In the first, settling period, the temperature at the surface of the food quickly rises from its starting point up to the wet-bulb temperature but then stalls and remains there until the surface dries substantially.
After the settling period, the wet-bulb temperature increases again but more slowly than before when enough water evaporates from the food. The humidity in the oven increases, and this jump in humidity retards further evaporation, and the wet-bulb temperature goes up. So basically you have two water vapor forces, the force from the T-bone and the oven’s force and more moisture in the oven from the surface evaporation.
But as the water evaporates is just as quickly replenished, which drives juices to the surface from deeper within the moist interior. During this period (constant-rate period), the steak spatters water from its capillary channels from within the steaks intricate channels into the oven. The core gradually begins to dry, and its temperature rises to equal the wet-bulb temperature in the oven.
The dilemma is when we cook a steak, we want it cooked and juicy, so we want the constant-rate period to be as brief as possible. Cooking with a high dry-bulb temperature, with high humidity or, even better, with both-helps curtail this stage.
The third and final stage of drying, called the falling-rate period, begins once the surface of the food becomes dried out and the T-bones’s juices from the center no longer reach the surface to keep it wet. A crust forms and beneath the crust, the food is still moist, and evaporation continues. What happens next depends on whether the dry-bulb temperature is above or below the boiling point of water.
At dry-bulb temperatures below 100°C, the real baking temperature of the dry crust, as well as a narrow layer of still-moist food just beneath it, shoots up quickly to nearly match the oven temperature. The sudden rise occurs because evaporation slows. The dry crust thickens and traps water below it. Much of that confined water is tightly bound to the molecules of the food, so it cannot evaporate readily. As evaporation dwindles, so does its cooling effect.

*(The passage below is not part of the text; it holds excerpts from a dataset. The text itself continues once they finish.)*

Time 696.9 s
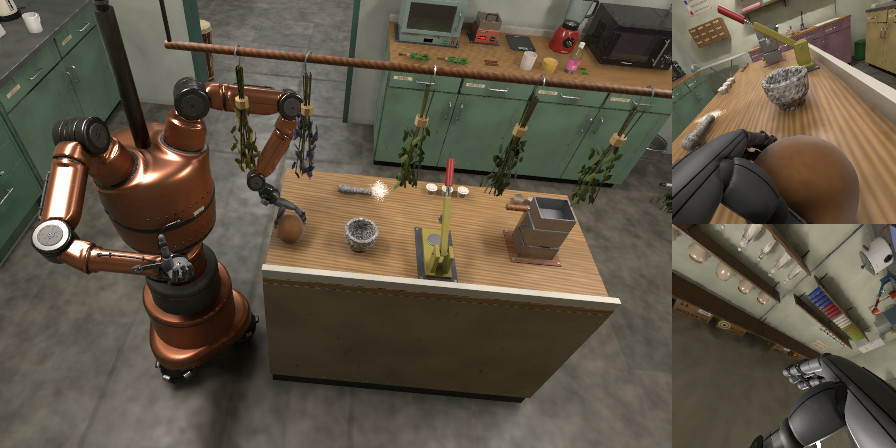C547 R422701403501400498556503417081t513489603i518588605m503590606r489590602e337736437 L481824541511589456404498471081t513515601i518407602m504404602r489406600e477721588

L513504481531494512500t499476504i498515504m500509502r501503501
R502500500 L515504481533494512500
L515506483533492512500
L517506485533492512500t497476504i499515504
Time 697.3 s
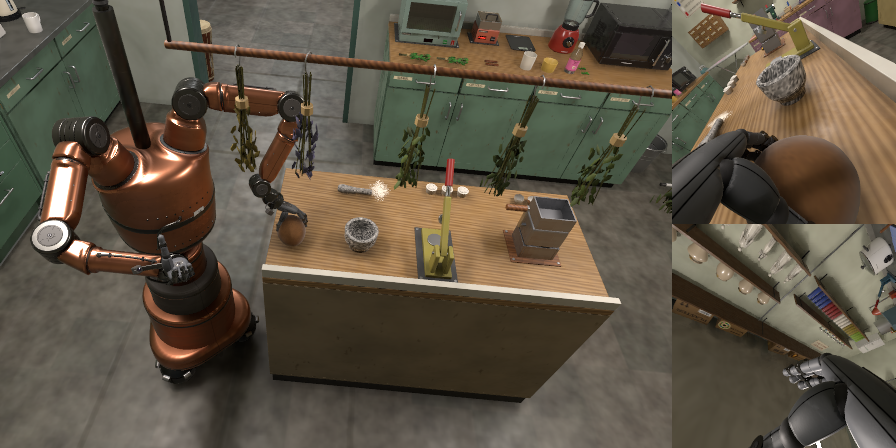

Things work a little differently when the dry- bulb temperature in the oven is above 100°C, as is typical for baking. Once a dry crust appears on the food, a boiling zone forms beneath that crust. The food in that region cannot get any hotter than the boiling point of water until nearly all the water there evaporates.

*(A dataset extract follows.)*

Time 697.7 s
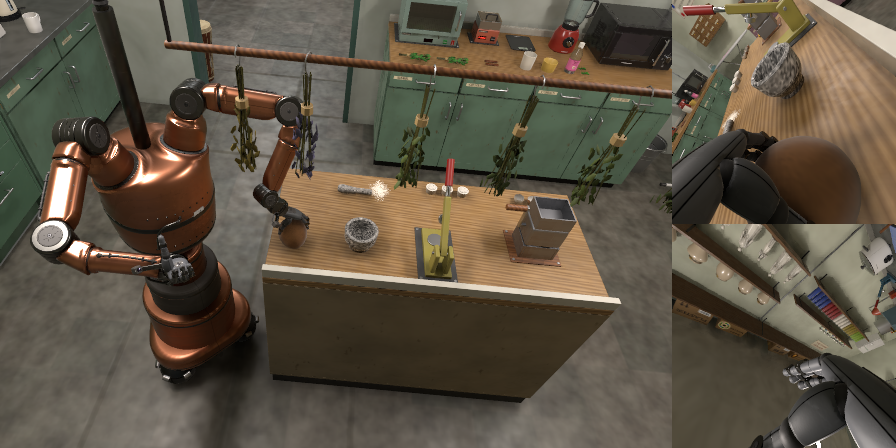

On the other hand, the same hot oven does wonders for the crust. As the crust heats up to the dry-bulb temperature of the oven air, it undergoes a cascade of complex chemical reactions that usually include the Maillard reaction. The resulting pigments paint a golden color over the crust of everything from baking bread to “roasting” meat or simply grilling.
These chemical changes occur at temperatures above 130°C a typical temperatures would burn the crust were it not for wafts of steam and a trickle of juices continually percolating up from the boiling zone. Together, they provide just enough moisture to cool the browning surface long enough for baking to finish. They also provide a steady supply of chemical ingredients dissolved sugars, proteins, oils, and other reactive molecules for the flavorful reactions occurring at the crust that make baking, well, baking.
In the end, its your choice, and it is dependent on what you temperature you use in your water bath, and the searing process, and when and how you spice the surface of the meat, and most importantly how you sear the steak, and critically the finishing of the T-bone in the oven, with or without oven moisture. Of course if you brine the meat, it will have another effect. To make the perfect T-bone it takes some science and practice to get it right, and as they say, “practice makes it perfect”.